Actually you can have variable size arrays in structs and they can be very useful, despite their many limitations.
@thkala, that appears to be a Microsoft extension, not standard C: msdn.microsoft.com/en-us/library/b6fae073%28VS.71%29.aspx
GCC supports it as well... It's part of at least the C99 standard (paragraph 6.7.2.1, sub-paragraph 16)
@thkala: technically there is a difference between a VLA and a flexible array member. If VLAs would be allowed in structures there would be no syntactical way to refer to the type of an instance, e.g in a declaration. Structures with flexible array members can only be used through pointers and you must allocate storage through malloc.
@Jens: true, they are not VLAs and they are not that flexible either.

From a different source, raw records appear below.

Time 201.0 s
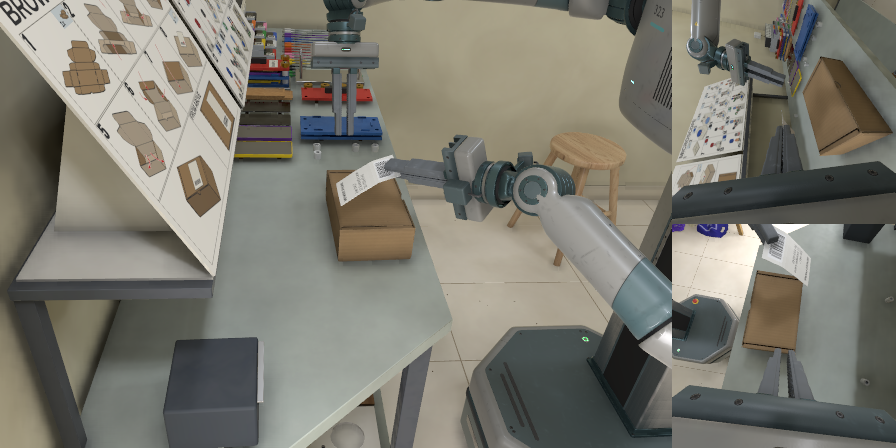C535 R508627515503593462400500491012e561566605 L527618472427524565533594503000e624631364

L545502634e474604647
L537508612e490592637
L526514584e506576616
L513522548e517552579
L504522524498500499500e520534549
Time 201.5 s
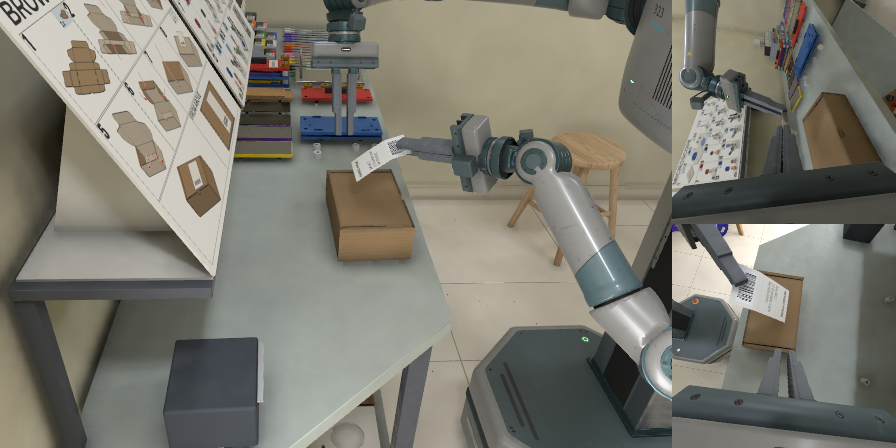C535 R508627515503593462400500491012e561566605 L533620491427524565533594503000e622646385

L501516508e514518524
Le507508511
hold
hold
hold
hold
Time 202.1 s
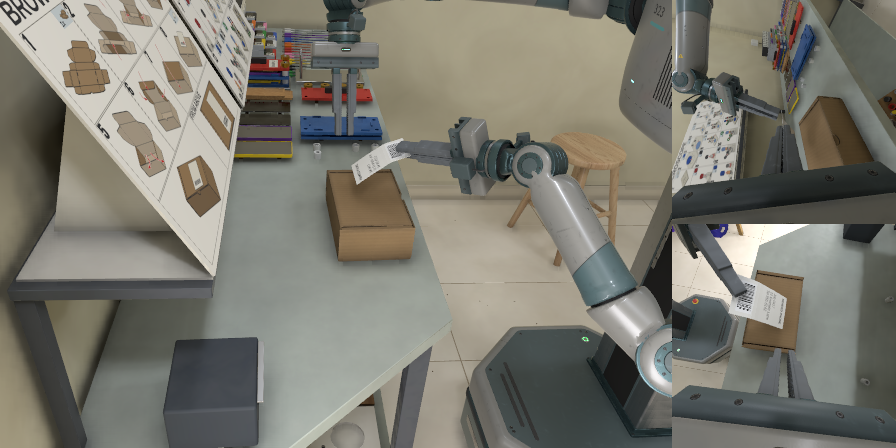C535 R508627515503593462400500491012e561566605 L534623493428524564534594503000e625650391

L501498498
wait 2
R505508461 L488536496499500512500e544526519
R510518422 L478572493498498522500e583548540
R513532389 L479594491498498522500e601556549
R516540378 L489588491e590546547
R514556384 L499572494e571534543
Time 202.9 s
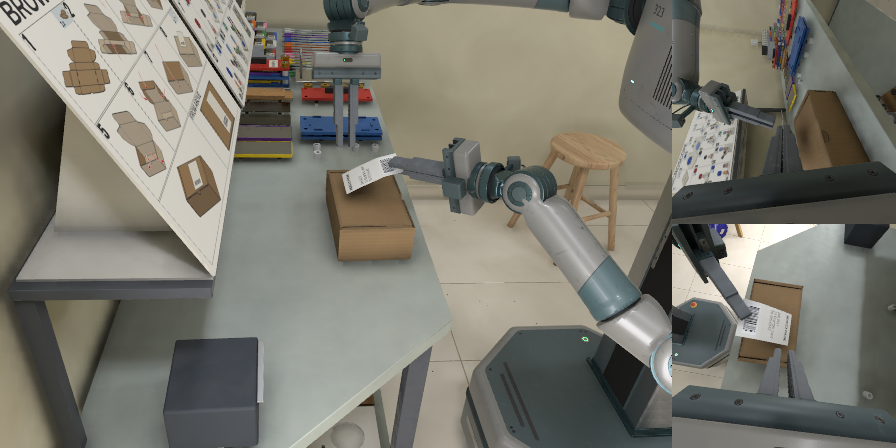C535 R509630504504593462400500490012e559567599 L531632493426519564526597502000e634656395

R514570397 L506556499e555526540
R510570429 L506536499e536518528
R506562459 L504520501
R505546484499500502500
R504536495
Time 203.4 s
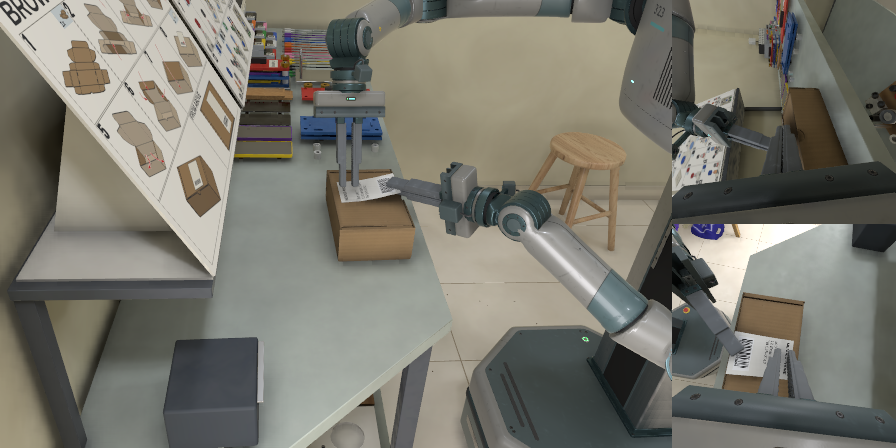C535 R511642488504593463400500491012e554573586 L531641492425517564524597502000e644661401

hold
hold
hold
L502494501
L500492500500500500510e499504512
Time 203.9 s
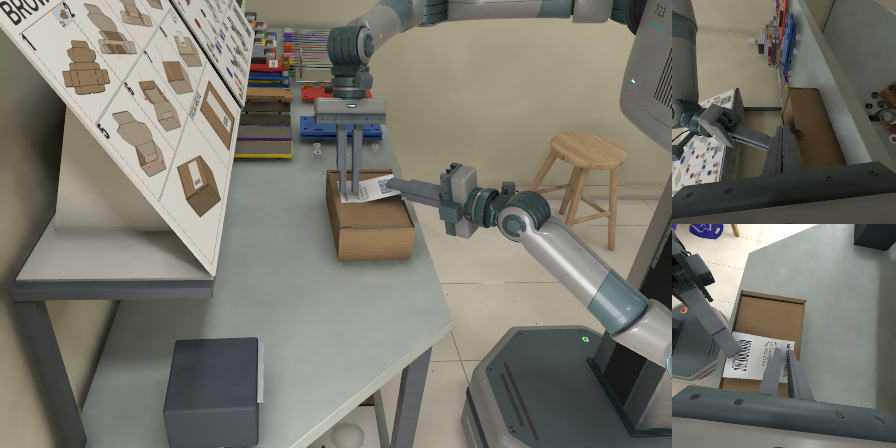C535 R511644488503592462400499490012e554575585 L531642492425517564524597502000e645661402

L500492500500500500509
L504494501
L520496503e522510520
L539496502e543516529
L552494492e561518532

A programmer could do the same thing by overallocating space for the struct and accessing the space past its end directly, although there would be alignment and type information issues.
2

Just use pointers instead. You'll have to do dynamic memory allocation. Don't forget to free() the memory allocated for your array :)

P.S.: If you need a 2-dimensional array, use a pointer-to-pointer (that is, allocate memory for an array of pointers)

Comments

1

For single-dimension arrays you can do something like this:

struct TEST {
    ...
    int size;
    char string[];
}

where the size field indicates how many characters there are in the string array. The array has to be the last member of the struct, and you have to allocate the struct's memory dynamically. The allocated size should be sizeof(struct TEST) + size * sizeof(char) in this case.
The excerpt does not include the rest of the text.